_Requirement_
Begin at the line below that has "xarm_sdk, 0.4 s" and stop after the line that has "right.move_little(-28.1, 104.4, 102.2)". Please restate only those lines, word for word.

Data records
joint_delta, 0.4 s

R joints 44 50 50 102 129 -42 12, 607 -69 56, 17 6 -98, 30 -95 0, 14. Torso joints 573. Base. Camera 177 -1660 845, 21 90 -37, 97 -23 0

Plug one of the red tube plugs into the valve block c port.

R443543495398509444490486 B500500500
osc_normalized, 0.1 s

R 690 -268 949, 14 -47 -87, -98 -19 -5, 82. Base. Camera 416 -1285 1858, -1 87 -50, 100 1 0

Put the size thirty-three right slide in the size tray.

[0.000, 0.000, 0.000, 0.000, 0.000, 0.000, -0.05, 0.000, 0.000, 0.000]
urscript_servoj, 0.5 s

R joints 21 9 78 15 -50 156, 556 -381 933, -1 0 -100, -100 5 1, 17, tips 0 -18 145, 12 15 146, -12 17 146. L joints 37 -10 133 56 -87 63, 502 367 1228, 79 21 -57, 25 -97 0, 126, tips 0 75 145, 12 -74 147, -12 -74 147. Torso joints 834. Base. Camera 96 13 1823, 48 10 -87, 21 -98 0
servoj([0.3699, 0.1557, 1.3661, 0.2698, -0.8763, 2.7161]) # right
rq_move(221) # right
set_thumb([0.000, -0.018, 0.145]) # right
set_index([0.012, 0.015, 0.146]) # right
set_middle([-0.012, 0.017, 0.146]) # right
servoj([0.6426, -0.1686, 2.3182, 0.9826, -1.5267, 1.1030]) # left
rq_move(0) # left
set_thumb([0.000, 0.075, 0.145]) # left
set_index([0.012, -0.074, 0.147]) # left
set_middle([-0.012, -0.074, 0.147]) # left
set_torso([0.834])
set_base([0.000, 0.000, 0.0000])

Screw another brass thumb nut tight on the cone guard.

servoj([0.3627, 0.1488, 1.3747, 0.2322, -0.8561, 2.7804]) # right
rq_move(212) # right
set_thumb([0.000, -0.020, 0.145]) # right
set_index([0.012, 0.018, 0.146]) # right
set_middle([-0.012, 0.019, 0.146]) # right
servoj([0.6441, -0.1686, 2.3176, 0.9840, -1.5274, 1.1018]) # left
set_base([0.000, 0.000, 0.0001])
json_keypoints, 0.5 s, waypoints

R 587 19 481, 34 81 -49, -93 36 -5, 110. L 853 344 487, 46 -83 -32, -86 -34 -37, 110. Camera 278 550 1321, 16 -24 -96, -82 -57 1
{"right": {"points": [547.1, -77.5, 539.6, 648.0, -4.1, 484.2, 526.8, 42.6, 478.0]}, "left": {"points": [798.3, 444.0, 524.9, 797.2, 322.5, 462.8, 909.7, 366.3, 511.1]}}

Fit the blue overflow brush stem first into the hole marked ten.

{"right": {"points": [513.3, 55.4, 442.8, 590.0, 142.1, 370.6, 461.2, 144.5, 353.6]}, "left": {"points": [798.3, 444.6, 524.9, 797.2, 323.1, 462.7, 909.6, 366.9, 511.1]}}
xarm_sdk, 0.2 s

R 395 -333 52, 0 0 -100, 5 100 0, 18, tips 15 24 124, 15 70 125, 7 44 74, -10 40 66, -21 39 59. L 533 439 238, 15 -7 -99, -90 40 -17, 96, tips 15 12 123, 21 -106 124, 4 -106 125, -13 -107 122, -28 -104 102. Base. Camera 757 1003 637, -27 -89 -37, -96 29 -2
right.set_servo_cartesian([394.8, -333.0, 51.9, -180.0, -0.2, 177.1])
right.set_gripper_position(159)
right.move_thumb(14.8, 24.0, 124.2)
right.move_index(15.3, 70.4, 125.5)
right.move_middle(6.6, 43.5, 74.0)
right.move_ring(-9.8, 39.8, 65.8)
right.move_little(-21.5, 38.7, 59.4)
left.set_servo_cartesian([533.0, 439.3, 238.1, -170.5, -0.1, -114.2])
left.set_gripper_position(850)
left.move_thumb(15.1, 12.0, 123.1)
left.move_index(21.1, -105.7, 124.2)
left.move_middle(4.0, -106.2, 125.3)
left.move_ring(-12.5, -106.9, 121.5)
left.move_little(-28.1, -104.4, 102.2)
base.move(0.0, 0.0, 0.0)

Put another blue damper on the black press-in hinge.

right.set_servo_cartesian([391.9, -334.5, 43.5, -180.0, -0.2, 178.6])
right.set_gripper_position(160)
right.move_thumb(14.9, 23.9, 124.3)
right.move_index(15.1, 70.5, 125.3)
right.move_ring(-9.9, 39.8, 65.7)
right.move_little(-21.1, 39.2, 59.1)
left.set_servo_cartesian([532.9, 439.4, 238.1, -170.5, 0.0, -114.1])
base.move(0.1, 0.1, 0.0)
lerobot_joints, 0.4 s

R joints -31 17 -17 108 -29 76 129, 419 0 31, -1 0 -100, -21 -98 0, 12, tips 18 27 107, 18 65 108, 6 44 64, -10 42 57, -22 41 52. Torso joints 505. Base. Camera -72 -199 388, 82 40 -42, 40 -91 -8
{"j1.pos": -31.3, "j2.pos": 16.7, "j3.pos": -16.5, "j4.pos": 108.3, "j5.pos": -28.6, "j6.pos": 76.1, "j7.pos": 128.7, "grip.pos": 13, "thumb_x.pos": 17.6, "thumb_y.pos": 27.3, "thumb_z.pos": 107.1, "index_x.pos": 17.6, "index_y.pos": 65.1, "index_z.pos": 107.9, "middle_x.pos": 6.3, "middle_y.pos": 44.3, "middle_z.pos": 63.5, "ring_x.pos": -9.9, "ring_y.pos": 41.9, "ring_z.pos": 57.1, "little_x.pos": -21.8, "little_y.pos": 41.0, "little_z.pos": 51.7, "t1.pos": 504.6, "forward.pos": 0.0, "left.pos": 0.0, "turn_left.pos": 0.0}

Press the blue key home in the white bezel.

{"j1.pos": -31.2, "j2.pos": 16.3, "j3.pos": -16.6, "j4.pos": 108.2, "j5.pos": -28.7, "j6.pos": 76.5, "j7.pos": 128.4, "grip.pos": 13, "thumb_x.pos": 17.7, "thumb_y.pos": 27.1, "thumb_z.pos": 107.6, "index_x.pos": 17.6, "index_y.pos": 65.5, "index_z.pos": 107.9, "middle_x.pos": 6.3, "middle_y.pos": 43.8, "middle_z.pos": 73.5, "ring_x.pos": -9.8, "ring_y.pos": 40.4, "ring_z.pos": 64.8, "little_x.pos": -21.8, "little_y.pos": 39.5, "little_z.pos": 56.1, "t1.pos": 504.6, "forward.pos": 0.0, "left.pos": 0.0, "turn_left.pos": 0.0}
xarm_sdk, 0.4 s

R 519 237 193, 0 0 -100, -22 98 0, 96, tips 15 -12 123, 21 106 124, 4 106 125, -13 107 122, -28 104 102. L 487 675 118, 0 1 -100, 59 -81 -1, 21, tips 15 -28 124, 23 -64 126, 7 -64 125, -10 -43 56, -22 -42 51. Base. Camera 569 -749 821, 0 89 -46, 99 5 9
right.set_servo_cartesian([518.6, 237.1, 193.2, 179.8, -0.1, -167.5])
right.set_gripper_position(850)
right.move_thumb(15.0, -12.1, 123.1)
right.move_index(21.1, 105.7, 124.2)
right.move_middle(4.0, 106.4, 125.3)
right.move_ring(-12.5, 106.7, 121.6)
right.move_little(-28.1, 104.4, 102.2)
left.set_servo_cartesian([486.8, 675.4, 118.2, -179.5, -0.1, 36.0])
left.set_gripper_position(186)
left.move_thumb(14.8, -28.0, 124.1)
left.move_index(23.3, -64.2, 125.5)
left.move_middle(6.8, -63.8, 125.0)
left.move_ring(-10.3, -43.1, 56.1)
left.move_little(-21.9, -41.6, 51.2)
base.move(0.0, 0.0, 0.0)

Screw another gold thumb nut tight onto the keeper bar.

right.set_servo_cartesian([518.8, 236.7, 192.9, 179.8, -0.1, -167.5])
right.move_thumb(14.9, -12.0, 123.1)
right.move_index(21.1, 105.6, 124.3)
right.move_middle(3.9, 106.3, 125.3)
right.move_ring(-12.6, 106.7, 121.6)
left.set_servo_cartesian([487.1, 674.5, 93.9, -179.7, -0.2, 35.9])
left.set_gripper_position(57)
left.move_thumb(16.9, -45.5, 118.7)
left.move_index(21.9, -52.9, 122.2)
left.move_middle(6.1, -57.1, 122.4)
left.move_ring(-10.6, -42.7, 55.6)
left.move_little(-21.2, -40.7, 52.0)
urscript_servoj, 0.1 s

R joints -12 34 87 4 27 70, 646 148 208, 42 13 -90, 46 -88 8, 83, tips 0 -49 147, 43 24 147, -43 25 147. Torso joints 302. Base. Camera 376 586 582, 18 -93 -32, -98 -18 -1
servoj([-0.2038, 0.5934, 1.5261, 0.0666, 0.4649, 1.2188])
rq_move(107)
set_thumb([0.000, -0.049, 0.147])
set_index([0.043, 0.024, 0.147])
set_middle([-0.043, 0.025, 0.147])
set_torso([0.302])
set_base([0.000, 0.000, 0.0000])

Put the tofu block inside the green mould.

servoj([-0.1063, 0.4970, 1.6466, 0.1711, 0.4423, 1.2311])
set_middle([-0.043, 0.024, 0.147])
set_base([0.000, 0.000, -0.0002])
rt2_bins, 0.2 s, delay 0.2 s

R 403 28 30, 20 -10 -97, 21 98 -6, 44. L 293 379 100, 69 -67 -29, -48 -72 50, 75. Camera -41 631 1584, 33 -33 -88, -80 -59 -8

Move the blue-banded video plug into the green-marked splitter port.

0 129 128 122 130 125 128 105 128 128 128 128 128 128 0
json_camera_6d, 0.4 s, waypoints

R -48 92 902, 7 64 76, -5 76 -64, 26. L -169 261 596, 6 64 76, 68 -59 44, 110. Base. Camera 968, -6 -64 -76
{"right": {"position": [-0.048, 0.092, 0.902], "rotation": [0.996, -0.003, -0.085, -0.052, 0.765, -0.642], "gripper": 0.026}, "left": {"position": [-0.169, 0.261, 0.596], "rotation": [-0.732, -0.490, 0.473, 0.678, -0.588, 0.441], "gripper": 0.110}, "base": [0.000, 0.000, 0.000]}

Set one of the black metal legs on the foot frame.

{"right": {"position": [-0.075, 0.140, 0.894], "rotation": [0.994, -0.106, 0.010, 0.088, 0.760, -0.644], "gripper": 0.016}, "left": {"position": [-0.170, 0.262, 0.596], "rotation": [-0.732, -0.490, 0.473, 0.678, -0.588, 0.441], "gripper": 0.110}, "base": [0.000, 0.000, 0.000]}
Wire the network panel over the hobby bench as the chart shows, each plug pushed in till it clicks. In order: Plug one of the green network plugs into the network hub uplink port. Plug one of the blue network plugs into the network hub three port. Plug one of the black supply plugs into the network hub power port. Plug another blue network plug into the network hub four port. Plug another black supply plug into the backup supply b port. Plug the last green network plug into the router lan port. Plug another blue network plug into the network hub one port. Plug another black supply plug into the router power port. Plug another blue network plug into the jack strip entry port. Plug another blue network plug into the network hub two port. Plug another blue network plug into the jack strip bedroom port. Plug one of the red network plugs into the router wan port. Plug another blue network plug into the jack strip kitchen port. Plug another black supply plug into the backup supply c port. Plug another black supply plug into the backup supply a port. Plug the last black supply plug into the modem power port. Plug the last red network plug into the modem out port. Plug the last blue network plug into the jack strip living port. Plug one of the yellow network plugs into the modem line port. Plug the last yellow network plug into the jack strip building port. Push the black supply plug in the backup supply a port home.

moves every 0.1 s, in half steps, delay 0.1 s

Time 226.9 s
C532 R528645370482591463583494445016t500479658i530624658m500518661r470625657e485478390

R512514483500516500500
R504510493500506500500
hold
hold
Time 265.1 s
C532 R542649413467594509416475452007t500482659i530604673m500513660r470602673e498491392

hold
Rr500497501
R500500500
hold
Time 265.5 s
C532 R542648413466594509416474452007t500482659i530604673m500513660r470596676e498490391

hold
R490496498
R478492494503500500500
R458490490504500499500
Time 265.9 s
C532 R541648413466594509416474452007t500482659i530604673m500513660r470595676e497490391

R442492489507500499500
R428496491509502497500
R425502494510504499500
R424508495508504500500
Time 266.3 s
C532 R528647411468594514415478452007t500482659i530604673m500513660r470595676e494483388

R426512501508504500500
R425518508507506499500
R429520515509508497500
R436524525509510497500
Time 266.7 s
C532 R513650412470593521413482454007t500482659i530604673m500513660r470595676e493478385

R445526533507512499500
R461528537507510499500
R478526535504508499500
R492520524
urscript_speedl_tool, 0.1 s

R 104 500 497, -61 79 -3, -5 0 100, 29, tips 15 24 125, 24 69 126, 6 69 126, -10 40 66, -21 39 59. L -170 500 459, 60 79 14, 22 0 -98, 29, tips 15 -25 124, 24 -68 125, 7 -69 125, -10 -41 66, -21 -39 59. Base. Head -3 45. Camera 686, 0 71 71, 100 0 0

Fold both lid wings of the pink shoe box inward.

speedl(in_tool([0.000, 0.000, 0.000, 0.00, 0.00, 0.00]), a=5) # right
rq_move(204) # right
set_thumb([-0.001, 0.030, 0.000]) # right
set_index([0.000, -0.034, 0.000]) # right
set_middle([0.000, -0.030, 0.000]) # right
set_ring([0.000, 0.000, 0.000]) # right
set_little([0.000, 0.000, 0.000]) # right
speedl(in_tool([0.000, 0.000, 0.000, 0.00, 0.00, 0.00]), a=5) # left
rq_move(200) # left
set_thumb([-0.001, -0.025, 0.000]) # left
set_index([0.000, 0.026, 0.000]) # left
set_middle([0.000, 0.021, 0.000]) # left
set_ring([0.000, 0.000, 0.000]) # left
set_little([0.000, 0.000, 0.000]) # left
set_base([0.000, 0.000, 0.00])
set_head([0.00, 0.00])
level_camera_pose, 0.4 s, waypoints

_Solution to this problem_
xarm_sdk, 0.4 s

R 519 237 193, 0 0 -100, -22 98 0, 96, tips 15 -12 123, 21 106 124, 4 106 125, -13 107 122, -28 104 102. L 487 675 118, 0 1 -100, 59 -81 -1, 21, tips 15 -28 124, 23 -64 126, 7 -64 125, -10 -43 56, -22 -42 51. Base. Camera 569 -749 821, 0 89 -46, 99 5 9
right.set_servo_cartesian([518.6, 237.1, 193.2, 179.8, -0.1, -167.5])
right.set_gripper_position(850)
right.move_thumb(15.0, -12.1, 123.1)
right.move_index(21.1, 105.7, 124.2)
right.move_middle(4.0, 106.4, 125.3)
right.move_ring(-12.5, 106.7, 121.6)
right.move_little(-28.1, 104.4, 102.2)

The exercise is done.